Sunday, Nov 15, 2015

Dubai: GCC governments will be forced to scale down spending and seek new and innovative ways to augment revenues in the context of sustained fall in oil prices, according to the Institute of International Finance (IIF), the Washington based association of more than 500 banks and financial institutions.

The IIF expects oil prices to hover around $50-60 (Dh184-Dh220) range for the next 3 to 4 years, far below the current budget break even prices, forcing many to shrink their budgets and seek additional revenues.

Although some of the Gulf States such as Saudi Arabia, Kuwait, the UAE and Qatar huge reserves to support their current spending programmes for a few years, in the absence of fiscal discipline, the IIF expects these countries to run out of reserves in less than five years.

“The sharp and sustained decline in oil prices makes fiscal adjustment unavoidable.
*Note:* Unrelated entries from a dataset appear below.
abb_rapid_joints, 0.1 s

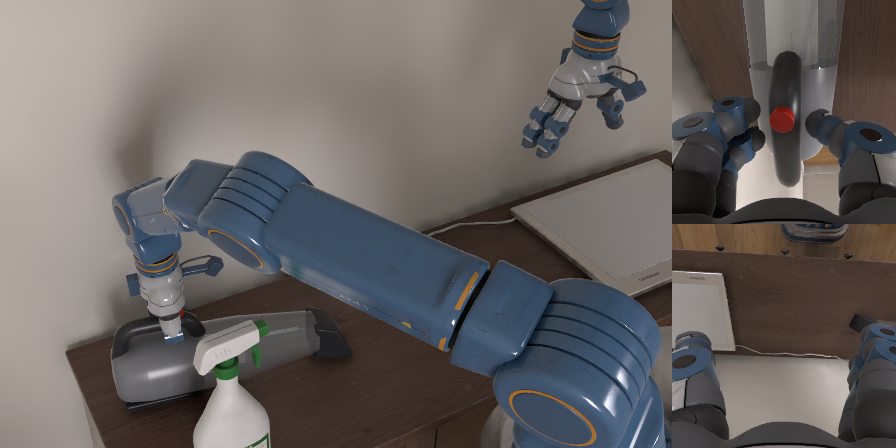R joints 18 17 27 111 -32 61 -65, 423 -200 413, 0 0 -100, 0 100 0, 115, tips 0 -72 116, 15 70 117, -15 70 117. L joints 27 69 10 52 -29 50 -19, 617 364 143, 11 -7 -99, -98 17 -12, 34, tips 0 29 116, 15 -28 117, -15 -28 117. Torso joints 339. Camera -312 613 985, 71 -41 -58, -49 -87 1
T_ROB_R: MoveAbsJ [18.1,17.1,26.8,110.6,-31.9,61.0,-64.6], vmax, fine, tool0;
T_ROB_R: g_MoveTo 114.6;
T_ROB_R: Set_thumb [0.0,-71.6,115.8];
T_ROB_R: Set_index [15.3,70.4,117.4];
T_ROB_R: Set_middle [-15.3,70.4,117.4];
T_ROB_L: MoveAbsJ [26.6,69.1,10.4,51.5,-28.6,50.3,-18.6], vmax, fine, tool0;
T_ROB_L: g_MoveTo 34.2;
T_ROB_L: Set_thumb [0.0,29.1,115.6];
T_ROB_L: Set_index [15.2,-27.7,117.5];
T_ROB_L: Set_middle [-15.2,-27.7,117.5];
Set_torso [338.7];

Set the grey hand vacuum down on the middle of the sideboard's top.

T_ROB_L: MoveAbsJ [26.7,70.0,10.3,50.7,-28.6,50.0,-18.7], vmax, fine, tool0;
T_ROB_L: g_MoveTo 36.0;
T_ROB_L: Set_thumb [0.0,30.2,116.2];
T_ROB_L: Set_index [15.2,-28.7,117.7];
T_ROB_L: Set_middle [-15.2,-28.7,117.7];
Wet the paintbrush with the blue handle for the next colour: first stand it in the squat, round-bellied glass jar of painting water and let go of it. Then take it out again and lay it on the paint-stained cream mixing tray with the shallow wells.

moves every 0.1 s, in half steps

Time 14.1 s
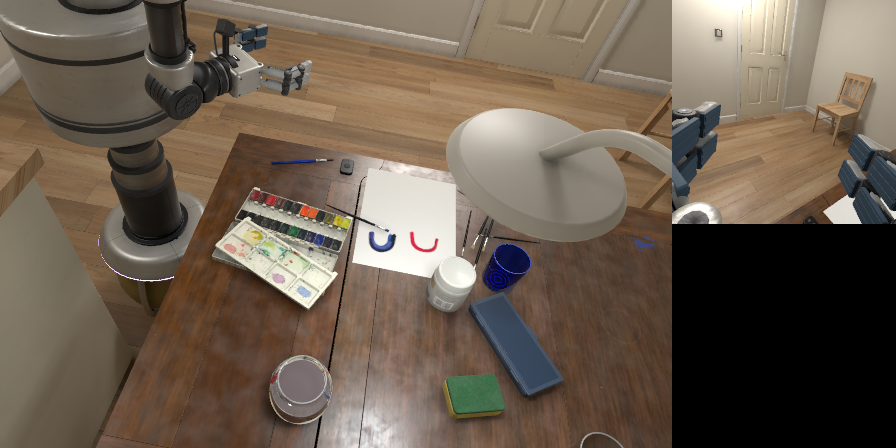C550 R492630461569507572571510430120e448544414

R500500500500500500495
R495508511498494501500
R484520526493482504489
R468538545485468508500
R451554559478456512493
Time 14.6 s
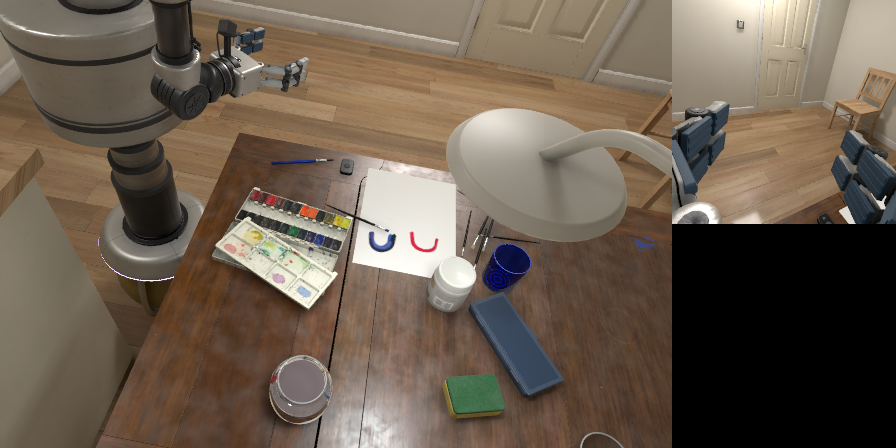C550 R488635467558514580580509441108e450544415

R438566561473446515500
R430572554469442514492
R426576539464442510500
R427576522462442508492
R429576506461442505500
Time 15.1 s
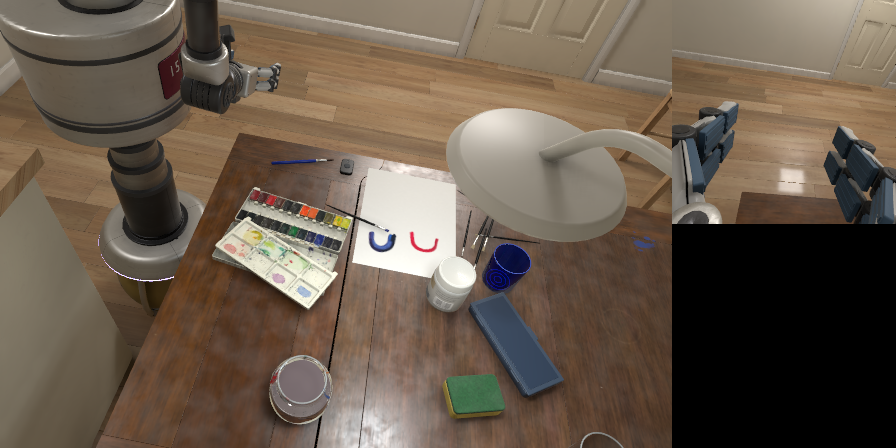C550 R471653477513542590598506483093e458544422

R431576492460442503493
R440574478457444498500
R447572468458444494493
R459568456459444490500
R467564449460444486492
But with the some GCC governments holding substantial reserves including the reserves held by sovereign wealth funds, in the short to medium term these governments do not face major challenges,” said Dr Garbis Iradian, chief economist for Middle East and North Africa at the IIF.
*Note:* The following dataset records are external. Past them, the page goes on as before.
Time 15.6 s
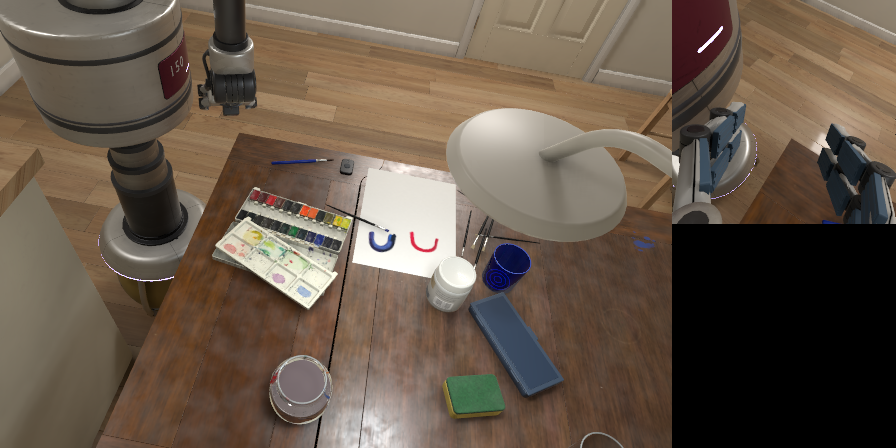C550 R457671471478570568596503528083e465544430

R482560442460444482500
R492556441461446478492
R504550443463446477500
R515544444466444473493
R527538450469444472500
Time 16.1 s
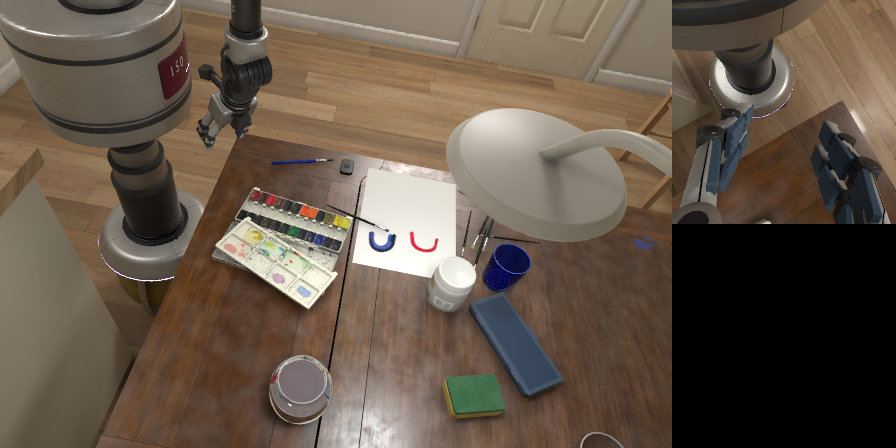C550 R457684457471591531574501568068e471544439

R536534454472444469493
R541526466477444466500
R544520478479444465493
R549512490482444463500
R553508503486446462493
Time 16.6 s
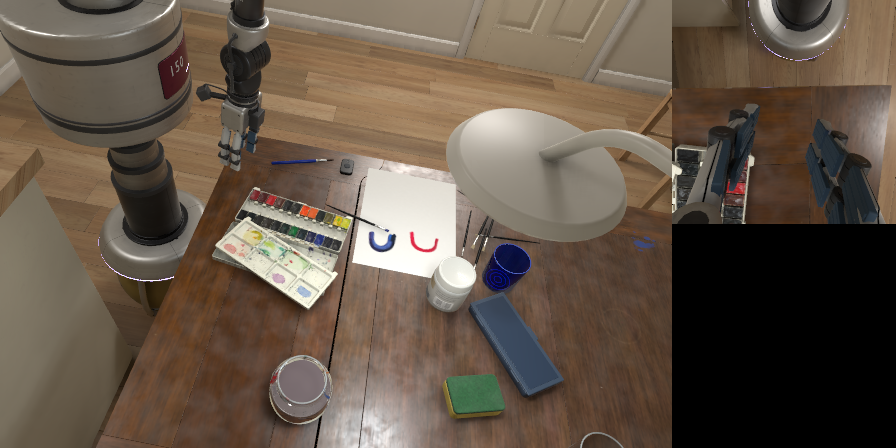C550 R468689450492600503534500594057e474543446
But with oil prices projected remain depressed over a long period of time; the IIF said the GCC governments need to make significant fiscal adjustments to cope with the sustained fall in revenues.

Diversification efforts

“Some restraint in spending is necessary in countries such as Saudi Arabia, Oman and Bahrain where fiscal deficits are seen rising. In Saudi, historically, policy response has been to cut capital expenditure. But such spending cuts are going to hurt economic diversification efforts and overall efficiency in the economy,” said Giyas Gokkent, senior economist, Africa Middle East at IIF.

Cuts in government spending are expected to hurt the over all economic growth particularly non-oil private sector growth. “We expect aggregate government spending to decline by an annual average of 2 per cent in 2015-16 compared to a 15.5 per cent annual average increase from 2004 to 2014. Tighter fiscal stances will lead to weaker growth in the GCC. Non-oil growth is expected to weaken to 2.6 per cent in 2016 from 3.9 per cent in 2015,” said Dr Iradian.

The IIF expects the banking systems in the region to cope well with low oil prices in the next few years although liquidity conditions are tightening and the interest rates rising. However it expects a weakening of asset quality and profitability if the oil price slump persists over a long period of time.

At the current oil prices the UAE’s GDP growth is projected to moderate to 3 per cent in 2015 and 2016. “Reductions in energy and electricity subsidies and non-priority spending are leading to a significant decline in government spending. While the UAE’s large current account surplus is projected to decline it will remain sizeable and the UAE will remain a net exporter of capital,” said Dr Iradian.